Regulatory Bodies With Jurisdiction Over This Mess

• HHS Office for Civil Rights (OCR) — HIPAA enforcement authority over healthcare data breaches; file a complaint at hhs.gov/ocr
• Federal Trade Commission (FTC) — Identity theft reporting and consumer protection; reportfraud.ftc.gov
• Consumer Financial Protection Bureau (CFPB) — Financial fraud resulting from identity theft; consumerfinance.gov/complaint
• Alabama Attorney General’s Office — State consumer protection and data breach notification law enforcement
• State Insurance Commissioners — Medical insurance fraud resulting from breach of health insurance data

The Case for Opting Out

The settlement agreement itself acknowledges that Defendants can void the entire deal if 1,220 or more class members opt out. That number is a threshold worth noting: it suggests the corporation considers mass opt-outs a genuine threat. If you believe your harm exceeds $50, if your identity was actually stolen, if you have documented financial losses or corrupted medical records, consult an attorney before the opt-out deadline. Accepting $50 from MCBH closes every door.

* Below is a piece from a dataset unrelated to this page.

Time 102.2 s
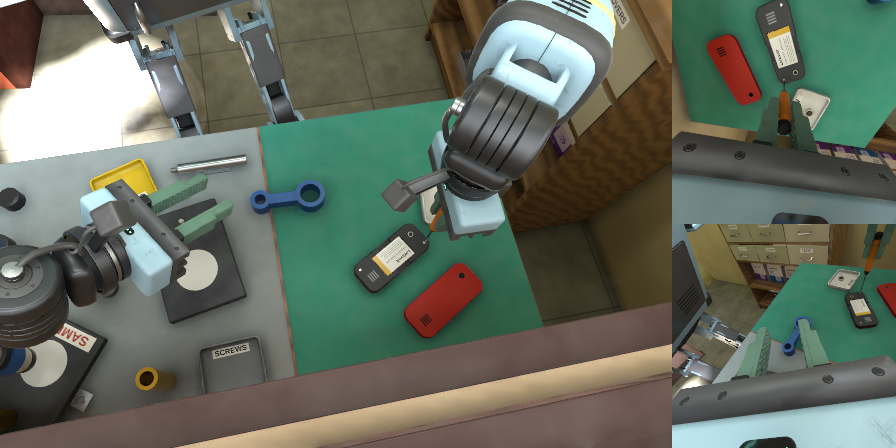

Organize, Monitor, and Resist

Rural communities like Eufaula do not have to absorb corporate negligence alone. Connect with local mutual aid networks to share information about credit freeze resources and identity theft recovery. Contact your state legislators about strengthening Alabama’s data breach notification laws, which currently allowed a nine-to-ten-month notification delay in this case. Support patient advocacy organizations pushing for healthcare data security standards that have teeth. And if your data was breached, freeze your credit at all three bureaus today, for free, regardless of what you decide about this settlement.